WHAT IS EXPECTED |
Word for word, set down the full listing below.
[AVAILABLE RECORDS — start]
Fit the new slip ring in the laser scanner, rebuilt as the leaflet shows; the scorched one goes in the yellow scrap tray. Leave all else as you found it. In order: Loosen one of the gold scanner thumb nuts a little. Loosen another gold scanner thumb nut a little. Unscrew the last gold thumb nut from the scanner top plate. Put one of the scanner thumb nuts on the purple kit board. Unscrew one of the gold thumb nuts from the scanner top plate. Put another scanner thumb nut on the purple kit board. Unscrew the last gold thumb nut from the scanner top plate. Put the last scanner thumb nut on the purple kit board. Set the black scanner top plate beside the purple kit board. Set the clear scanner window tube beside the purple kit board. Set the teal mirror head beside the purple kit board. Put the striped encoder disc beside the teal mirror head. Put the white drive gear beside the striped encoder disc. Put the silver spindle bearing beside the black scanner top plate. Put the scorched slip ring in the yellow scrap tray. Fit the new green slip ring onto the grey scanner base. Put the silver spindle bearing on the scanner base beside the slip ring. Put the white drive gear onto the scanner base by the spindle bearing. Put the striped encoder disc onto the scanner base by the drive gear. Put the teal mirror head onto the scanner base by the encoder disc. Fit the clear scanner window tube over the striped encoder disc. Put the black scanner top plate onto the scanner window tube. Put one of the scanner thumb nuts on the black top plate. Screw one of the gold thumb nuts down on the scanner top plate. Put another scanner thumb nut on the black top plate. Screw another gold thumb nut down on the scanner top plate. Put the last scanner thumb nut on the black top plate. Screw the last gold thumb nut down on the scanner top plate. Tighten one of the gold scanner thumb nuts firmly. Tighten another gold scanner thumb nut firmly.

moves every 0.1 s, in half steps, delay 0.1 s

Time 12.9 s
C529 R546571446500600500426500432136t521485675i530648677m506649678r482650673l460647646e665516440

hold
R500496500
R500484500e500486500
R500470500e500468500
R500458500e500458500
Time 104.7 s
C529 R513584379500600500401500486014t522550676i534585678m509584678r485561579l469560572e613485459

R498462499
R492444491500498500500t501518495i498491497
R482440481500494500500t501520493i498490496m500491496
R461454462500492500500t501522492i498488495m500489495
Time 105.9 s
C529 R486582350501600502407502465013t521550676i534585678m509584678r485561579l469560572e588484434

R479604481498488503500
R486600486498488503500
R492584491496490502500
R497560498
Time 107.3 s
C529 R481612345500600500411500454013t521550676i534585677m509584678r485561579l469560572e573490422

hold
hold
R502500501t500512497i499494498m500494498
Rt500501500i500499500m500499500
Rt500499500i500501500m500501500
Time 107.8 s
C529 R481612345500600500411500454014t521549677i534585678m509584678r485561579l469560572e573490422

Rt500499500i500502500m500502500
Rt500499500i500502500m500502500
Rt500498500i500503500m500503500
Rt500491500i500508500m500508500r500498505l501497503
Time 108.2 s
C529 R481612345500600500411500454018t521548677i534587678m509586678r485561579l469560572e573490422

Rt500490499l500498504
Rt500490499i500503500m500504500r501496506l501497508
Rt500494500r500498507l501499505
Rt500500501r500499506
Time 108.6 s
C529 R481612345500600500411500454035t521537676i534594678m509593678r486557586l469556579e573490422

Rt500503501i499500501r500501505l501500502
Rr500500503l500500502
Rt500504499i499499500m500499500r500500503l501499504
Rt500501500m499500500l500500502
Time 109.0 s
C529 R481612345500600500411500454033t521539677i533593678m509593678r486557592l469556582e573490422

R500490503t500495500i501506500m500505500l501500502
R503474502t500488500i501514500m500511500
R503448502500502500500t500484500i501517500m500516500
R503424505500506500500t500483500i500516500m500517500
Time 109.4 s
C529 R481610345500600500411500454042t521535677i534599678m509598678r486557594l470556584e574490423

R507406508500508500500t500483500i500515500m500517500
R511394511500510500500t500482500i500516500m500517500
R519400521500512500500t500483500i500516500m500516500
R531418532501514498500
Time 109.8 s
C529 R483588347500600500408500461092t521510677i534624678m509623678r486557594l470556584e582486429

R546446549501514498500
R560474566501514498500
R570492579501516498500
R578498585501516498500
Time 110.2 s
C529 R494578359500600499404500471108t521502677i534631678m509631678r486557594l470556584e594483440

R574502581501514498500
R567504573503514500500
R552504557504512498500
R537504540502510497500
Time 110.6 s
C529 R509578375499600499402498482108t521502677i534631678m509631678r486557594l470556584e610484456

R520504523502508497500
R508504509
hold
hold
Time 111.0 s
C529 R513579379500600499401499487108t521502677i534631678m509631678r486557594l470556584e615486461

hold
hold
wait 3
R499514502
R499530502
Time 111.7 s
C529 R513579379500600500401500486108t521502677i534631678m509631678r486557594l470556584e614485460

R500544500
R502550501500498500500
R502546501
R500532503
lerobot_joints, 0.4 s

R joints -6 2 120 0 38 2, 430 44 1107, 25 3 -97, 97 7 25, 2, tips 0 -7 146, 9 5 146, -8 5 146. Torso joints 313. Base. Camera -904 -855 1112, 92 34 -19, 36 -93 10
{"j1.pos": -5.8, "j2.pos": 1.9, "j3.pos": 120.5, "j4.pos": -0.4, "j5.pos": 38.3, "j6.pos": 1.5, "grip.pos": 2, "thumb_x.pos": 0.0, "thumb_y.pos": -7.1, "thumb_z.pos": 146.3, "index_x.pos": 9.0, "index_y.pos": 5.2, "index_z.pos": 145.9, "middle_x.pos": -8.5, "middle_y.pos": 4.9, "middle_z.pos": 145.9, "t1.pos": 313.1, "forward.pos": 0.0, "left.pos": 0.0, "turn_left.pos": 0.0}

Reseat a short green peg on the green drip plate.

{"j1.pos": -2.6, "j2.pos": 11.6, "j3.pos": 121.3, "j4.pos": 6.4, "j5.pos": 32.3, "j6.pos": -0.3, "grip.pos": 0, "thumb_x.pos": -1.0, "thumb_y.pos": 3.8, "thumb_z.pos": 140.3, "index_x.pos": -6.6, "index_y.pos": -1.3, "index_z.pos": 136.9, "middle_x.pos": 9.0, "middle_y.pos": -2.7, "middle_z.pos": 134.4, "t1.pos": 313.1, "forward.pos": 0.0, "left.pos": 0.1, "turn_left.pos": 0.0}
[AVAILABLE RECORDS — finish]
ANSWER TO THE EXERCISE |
Fit the new slip ring in the laser scanner, rebuilt as the leaflet shows; the scorched one goes in the yellow scrap tray. Leave all else as you found it. In order: Loosen one of the gold scanner thumb nuts a little. Loosen another gold scanner thumb nut a little. Unscrew the last gold thumb nut from the scanner top plate. Put one of the scanner thumb nuts on the purple kit board. Unscrew one of the gold thumb nuts from the scanner top plate. Put another scanner thumb nut on the purple kit board. Unscrew the last gold thumb nut from the scanner top plate. Put the last scanner thumb nut on the purple kit board. Set the black scanner top plate beside the purple kit board. Set the clear scanner window tube beside the purple kit board. Set the teal mirror head beside the purple kit board. Put the striped encoder disc beside the teal mirror head. Put the white drive gear beside the striped encoder disc. Put the silver spindle bearing beside the black scanner top plate. Put the scorched slip ring in the yellow scrap tray. Fit the new green slip ring onto the grey scanner base. Put the silver spindle bearing on the scanner base beside the slip ring. Put the white drive gear onto the scanner base by the spindle bearing. Put the striped encoder disc onto the scanner base by the drive gear. Put the teal mirror head onto the scanner base by the encoder disc. Fit the clear scanner window tube over the striped encoder disc. Put the black scanner top plate onto the scanner window tube. Put one of the scanner thumb nuts on the black top plate. Screw one of the gold thumb nuts down on the scanner top plate. Put another scanner thumb nut on the black top plate. Screw another gold thumb nut down on the scanner top plate. Put the last scanner thumb nut on the black top plate. Screw the last gold thumb nut down on the scanner top plate. Tighten one of the gold scanner thumb nuts firmly. Tighten another gold scanner thumb nut firmly.

moves every 0.1 s, in half steps, delay 0.1 s

Time 12.9 s
C529 R546571446500600500426500432136t521485675i530648677m506649678r482650673l460647646e665516440

hold
R500496500
R500484500e500486500
R500470500e500468500
R500458500e500458500
Time 104.7 s
C529 R513584379500600500401500486014t522550676i534585678m509584678r485561579l469560572e613485459

R498462499
R492444491500498500500t501518495i498491497
R482440481500494500500t501520493i498490496m500491496
R461454462500492500500t501522492i498488495m500489495
Time 105.9 s
C529 R486582350501600502407502465013t521550676i534585678m509584678r485561579l469560572e588484434

R479604481498488503500
R486600486498488503500
R492584491496490502500
R497560498
Time 107.3 s
C529 R481612345500600500411500454013t521550676i534585677m509584678r485561579l469560572e573490422

hold
hold
R502500501t500512497i499494498m500494498
Rt500501500i500499500m500499500
Rt500499500i500501500m500501500
Time 107.8 s
C529 R481612345500600500411500454014t521549677i534585678m509584678r485561579l469560572e573490422

Rt500499500i500502500m500502500
Rt500499500i500502500m500502500
Rt500498500i500503500m500503500
Rt500491500i500508500m500508500r500498505l501497503
Time 108.2 s
C529 R481612345500600500411500454018t521548677i534587678m509586678r485561579l469560572e573490422

Rt500490499l500498504
Rt500490499i500503500m500504500r501496506l501497508
Rt500494500r500498507l501499505
Rt500500501r500499506
Time 108.6 s
C529 R481612345500600500411500454035t521537676i534594678m509593678r486557586l469556579e573490422

Rt500503501i499500501r500501505l501500502
Rr500500503l500500502
Rt500504499i499499500m500499500r500500503l501499504
Rt500501500m499500500l500500502
Time 109.0 s
C529 R481612345500600500411500454033t521539677i533593678m509593678r486557592l469556582e573490422

R500490503t500495500i501506500m500505500l501500502
R503474502t500488500i501514500m500511500
R503448502500502500500t500484500i501517500m500516500
R503424505500506500500t500483500i500516500m500517500
Time 109.4 s
C529 R481610345500600500411500454042t521535677i534599678m509598678r486557594l470556584e574490423

R507406508500508500500t500483500i500515500m500517500
R511394511500510500500t500482500i500516500m500517500
R519400521500512500500t500483500i500516500m500516500
R531418532501514498500
Time 109.8 s
C529 R483588347500600500408500461092t521510677i534624678m509623678r486557594l470556584e582486429

R546446549501514498500
R560474566501514498500
R570492579501516498500
R578498585501516498500
Time 110.2 s
C529 R494578359500600499404500471108t521502677i534631678m509631678r486557594l470556584e594483440

R574502581501514498500
R567504573503514500500
R552504557504512498500
R537504540502510497500
Time 110.6 s
C529 R509578375499600499402498482108t521502677i534631678m509631678r486557594l470556584e610484456

R520504523502508497500
R508504509
hold
hold
Time 111.0 s
C529 R513579379500600499401499487108t521502677i534631678m509631678r486557594l470556584e615486461

hold
hold
wait 3
R499514502
R499530502
Time 111.7 s
C529 R513579379500600500401500486108t521502677i534631678m509631678r486557594l470556584e614485460

R500544500
R502550501500498500500
R502546501
R500532503
lerobot_joints, 0.4 s

R joints -6 2 120 0 38 2, 430 44 1107, 25 3 -97, 97 7 25, 2, tips 0 -7 146, 9 5 146, -8 5 146. Torso joints 313. Base. Camera -904 -855 1112, 92 34 -19, 36 -93 10
{"j1.pos": -5.8, "j2.pos": 1.9, "j3.pos": 120.5, "j4.pos": -0.4, "j5.pos": 38.3, "j6.pos": 1.5, "grip.pos": 2, "thumb_x.pos": 0.0, "thumb_y.pos": -7.1, "thumb_z.pos": 146.3, "index_x.pos": 9.0, "index_y.pos": 5.2, "index_z.pos": 145.9, "middle_x.pos": -8.5, "middle_y.pos": 4.9, "middle_z.pos": 145.9, "t1.pos": 313.1, "forward.pos": 0.0, "left.pos": 0.0, "turn_left.pos": 0.0}

Reseat a short green peg on the green drip plate.

{"j1.pos": -2.6, "j2.pos": 11.6, "j3.pos": 121.3, "j4.pos": 6.4, "j5.pos": 32.3, "j6.pos": -0.3, "grip.pos": 0, "thumb_x.pos": -1.0, "thumb_y.pos": 3.8, "thumb_z.pos": 140.3, "index_x.pos": -6.6, "index_y.pos": -1.3, "index_z.pos": 136.9, "middle_x.pos": 9.0, "middle_y.pos": -2.7, "middle_z.pos": 134.4, "t1.pos": 313.1, "forward.pos": 0.0, "left.pos": 0.1, "turn_left.pos": 0.0}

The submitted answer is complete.